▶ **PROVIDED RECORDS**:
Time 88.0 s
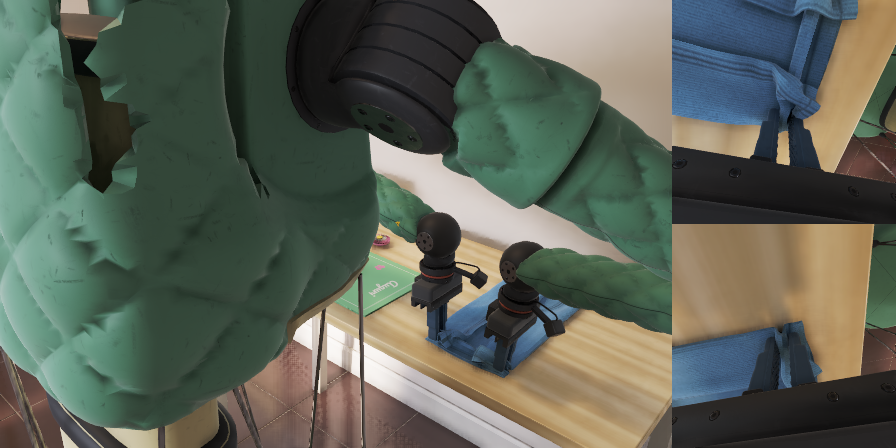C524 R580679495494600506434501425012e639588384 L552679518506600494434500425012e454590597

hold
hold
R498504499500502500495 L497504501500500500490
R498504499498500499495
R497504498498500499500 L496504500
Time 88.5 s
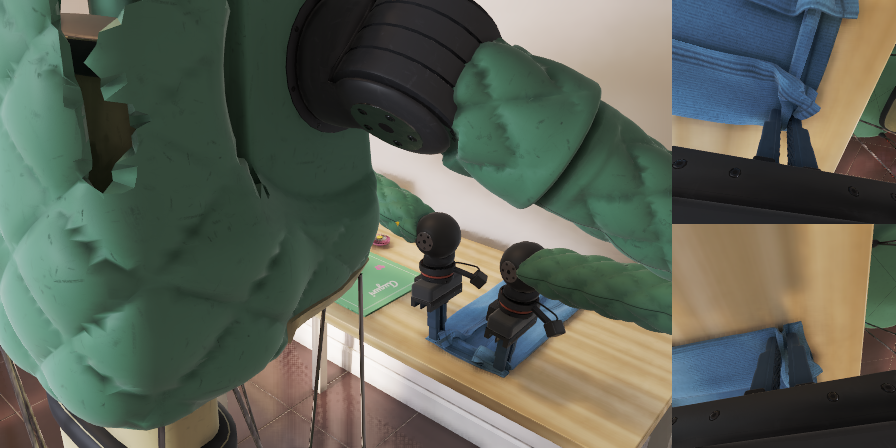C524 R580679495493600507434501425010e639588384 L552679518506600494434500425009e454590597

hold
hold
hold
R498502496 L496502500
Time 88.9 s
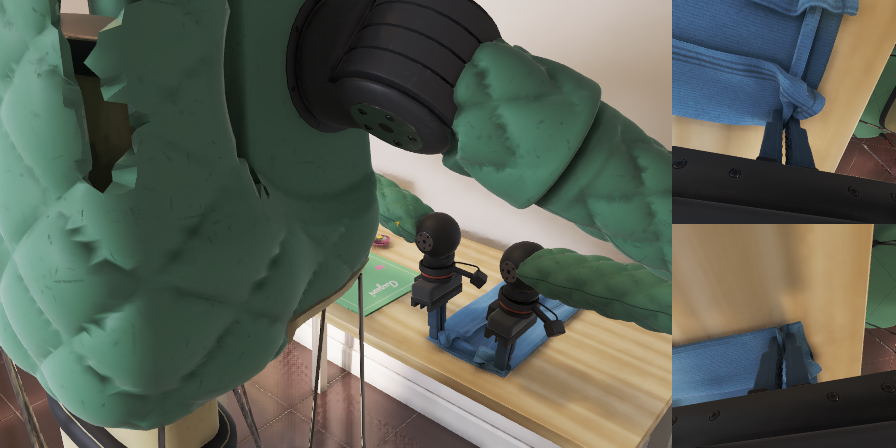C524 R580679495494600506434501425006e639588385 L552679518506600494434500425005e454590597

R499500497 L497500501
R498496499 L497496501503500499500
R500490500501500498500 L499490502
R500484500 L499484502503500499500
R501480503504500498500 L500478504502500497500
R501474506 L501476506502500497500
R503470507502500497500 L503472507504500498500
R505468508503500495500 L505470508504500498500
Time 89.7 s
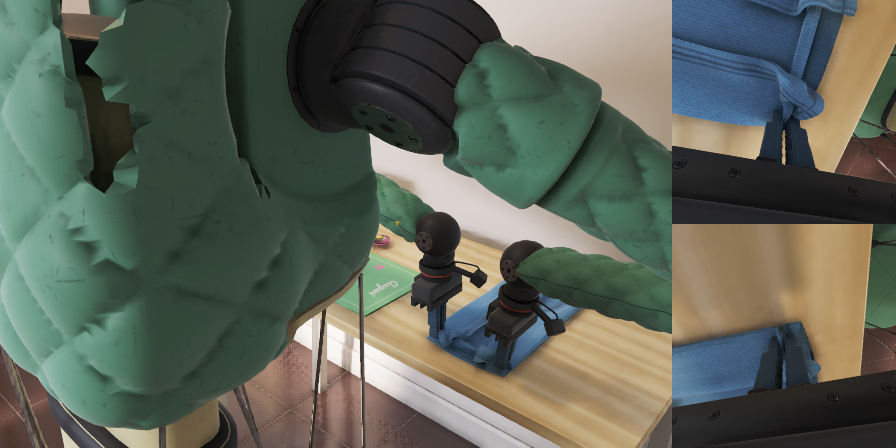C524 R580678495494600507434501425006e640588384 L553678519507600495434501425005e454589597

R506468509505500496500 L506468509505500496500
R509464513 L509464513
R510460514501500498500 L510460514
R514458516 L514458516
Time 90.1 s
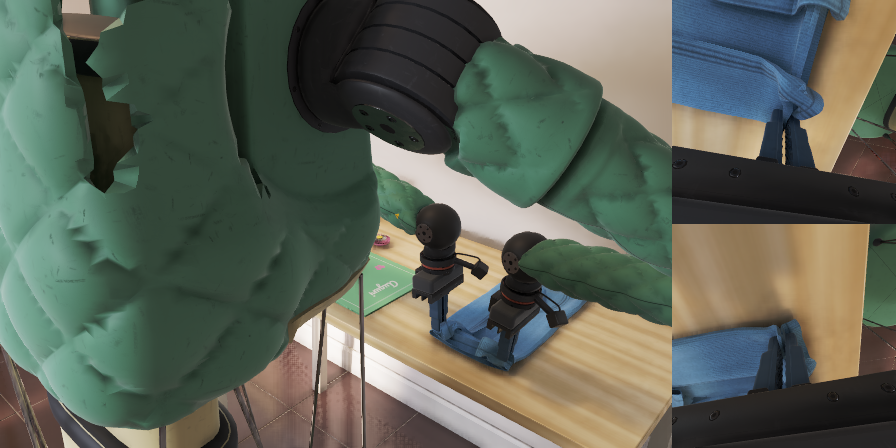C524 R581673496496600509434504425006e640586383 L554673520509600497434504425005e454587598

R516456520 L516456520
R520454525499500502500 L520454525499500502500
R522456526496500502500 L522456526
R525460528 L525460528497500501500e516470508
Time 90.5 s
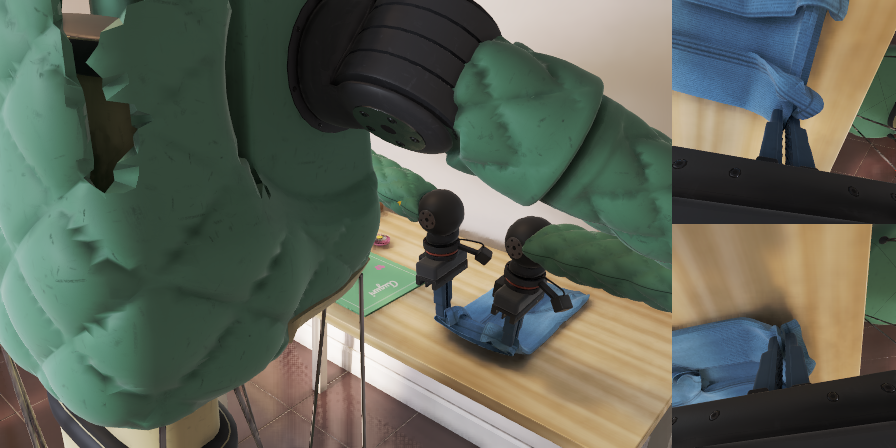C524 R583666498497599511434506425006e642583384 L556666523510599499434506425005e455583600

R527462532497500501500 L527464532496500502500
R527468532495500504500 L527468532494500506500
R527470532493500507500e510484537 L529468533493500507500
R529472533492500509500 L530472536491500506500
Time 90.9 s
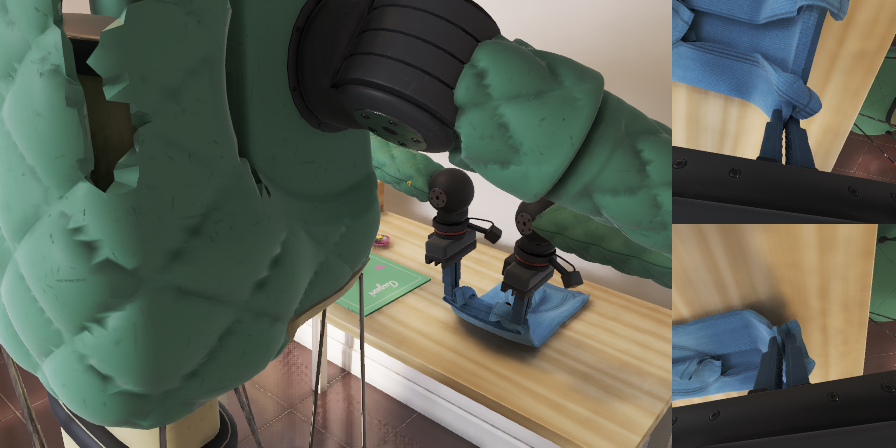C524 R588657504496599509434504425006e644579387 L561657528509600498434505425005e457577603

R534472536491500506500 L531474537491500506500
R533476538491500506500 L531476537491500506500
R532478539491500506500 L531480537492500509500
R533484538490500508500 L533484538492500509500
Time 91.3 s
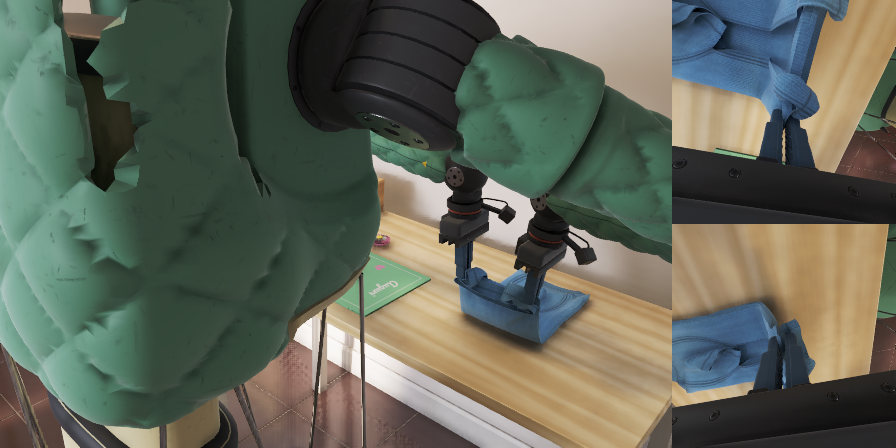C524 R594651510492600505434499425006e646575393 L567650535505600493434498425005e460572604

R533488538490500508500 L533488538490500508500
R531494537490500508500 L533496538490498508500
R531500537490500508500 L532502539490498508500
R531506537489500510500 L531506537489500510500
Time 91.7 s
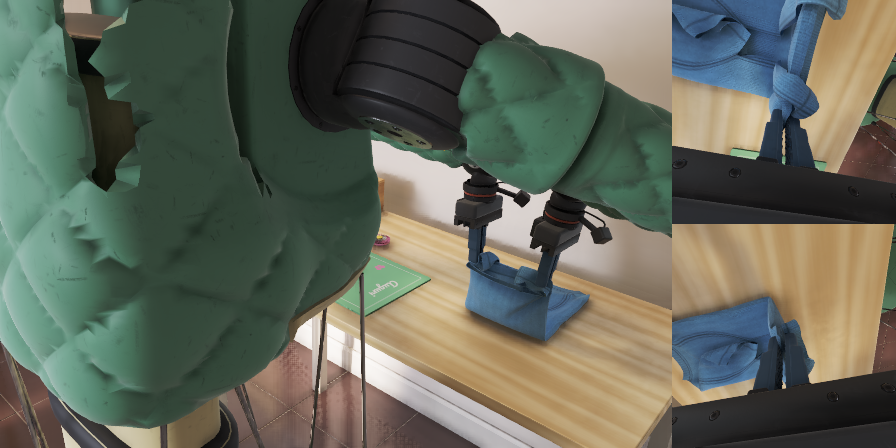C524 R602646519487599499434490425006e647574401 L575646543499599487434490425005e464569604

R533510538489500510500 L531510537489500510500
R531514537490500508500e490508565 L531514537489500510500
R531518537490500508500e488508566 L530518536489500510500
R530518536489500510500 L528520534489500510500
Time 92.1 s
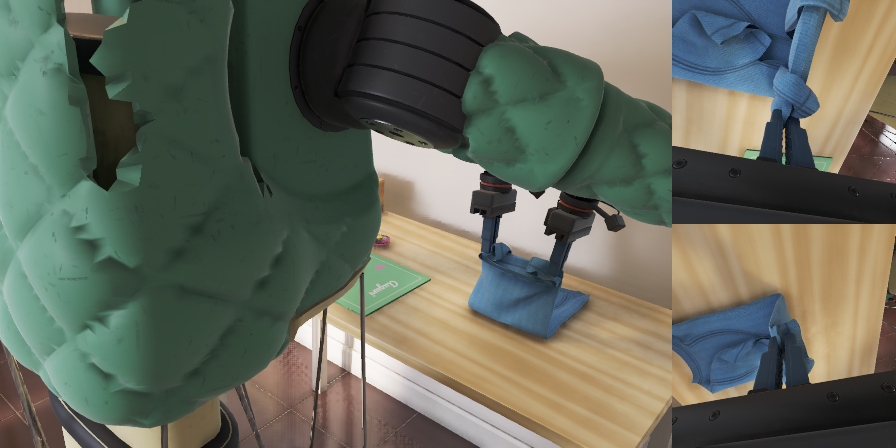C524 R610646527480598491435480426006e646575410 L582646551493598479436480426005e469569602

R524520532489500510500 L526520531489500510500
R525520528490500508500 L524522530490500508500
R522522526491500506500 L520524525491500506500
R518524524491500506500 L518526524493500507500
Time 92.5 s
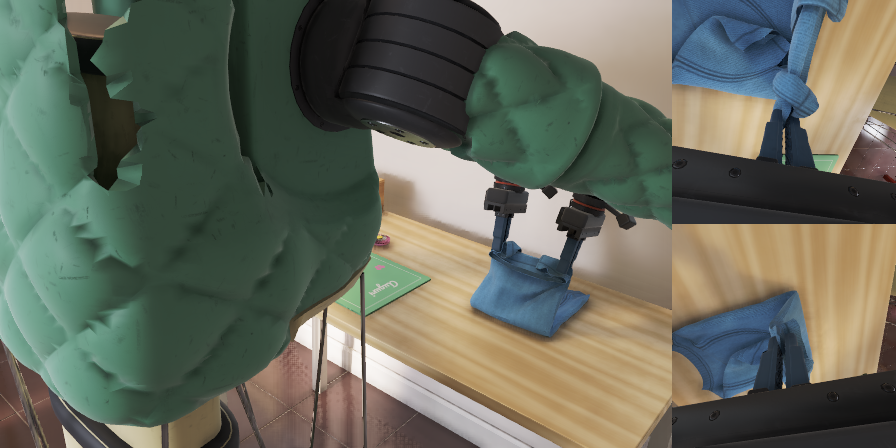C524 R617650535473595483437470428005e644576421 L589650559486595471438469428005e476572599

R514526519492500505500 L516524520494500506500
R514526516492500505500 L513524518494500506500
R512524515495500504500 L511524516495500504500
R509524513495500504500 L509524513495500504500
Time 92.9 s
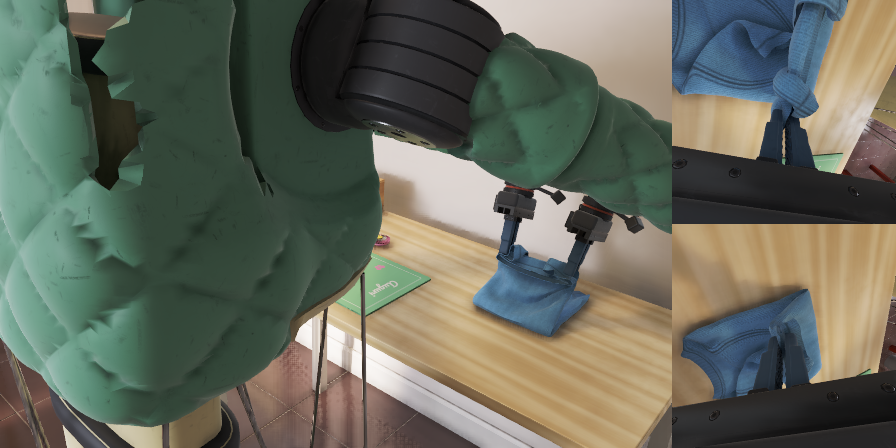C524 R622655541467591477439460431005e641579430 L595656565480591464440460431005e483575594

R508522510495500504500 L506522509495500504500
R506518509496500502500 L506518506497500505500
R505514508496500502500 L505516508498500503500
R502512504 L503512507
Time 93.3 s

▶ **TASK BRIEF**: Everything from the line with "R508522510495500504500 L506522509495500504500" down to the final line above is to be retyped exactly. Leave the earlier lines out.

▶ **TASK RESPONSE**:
R508522510495500504500 L506522509495500504500
R506518509496500502500 L506518506497500505500
R505514508496500502500 L505516508498500503500
R502512504 L503512507
Time 93.3 s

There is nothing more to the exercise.